Currently on AWS, as Oracle explains, for transactional processes we must rely on Amazon Aurorafor machine learning a Sage and for analytics ad Amazon Redshift or Snowflake. Being able to manage everything through MySQL HeatWave in short, time and resources can be saved.
The new features of MySQL HeatWave on AWS
Oracle has optimized MySQL HeatWave to take full advantage of the AWS architecture, ensuring latencies in the order of milliseconds. According to the multinational, is able to offer superior performance at more competitive prices: Oracle specifies as in the 4TB TPC-H benchmark, MySQL HeatWave on AWS offers 7x higher price performance than Amazon Redshift, 10x higher than Snowflake, 12x higher than Google BigQuery and 4x higher than Azure Synapse. For machine learning, MySQL HeatWave on AWS is 25x faster than Redshift ML. On a 10GB TPC-C workload, MySQL HeatWave delivers up to 10x more sustained throughput than high concurrency Amazon Aurora.
Anyone wishing to verify the results indicated by Oracle, can do so using the scripts available on GitHub.
Security features have also been enhanced, now including server-side data masking and de-identification, as well as asymmetric encryption and the ability to implement digital signatures to confirm identities. MySQL HeatWave includes a firewall designed to protect the DB from attacks such as SQL Injection.
MySQL Autopilot is also supported, for automation based on machine learning of aspects such as provisioning, data management, query execution, and failure and error management. Oracle also introduced new features for Autopilot, starting in automatic thread pooling to get to the auto shape predictionwhich optimizes workload performance OLTP (On Line Transaction Processing).
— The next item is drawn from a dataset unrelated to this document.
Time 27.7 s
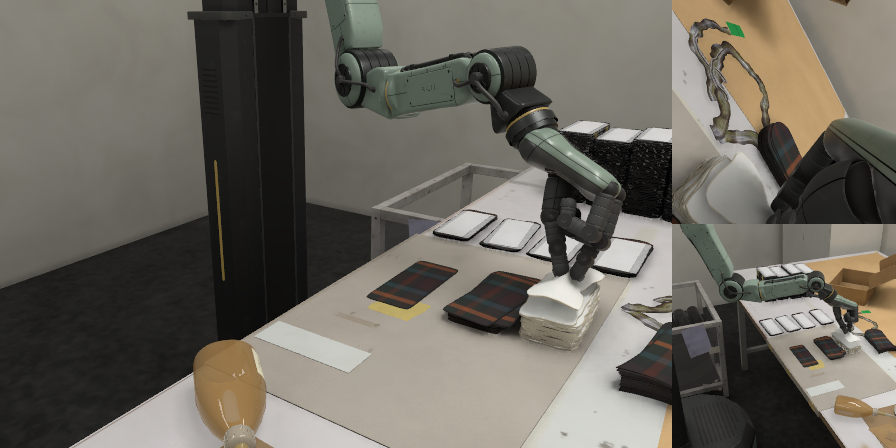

“Oracle believes in the principle of empowering customers to choose. Many of our MySQL HeatWave customers have migrated from AWS. Others want to continue to have part of their application on AWS. The latter face tough challenges, including the exorbitant outbound data transfer rates that AWS requires and the higher latency times to access an Oracle cloud database service“, commented Edward Screven, chief corporate architect of Oracle. “We are responding to these challenges with above average performance and with a better price-performance ratio than those of other database providers in the cloud for transactional workloads, analytics, machine learning; it is even better than AWS databases managed in the AWS cloud, contrary to what you might think. We wanted to give them the ability to leverage the innovation of MySQL HeatWave without moving their data from the AWS cloud and without forcing developers to learn a new platform“.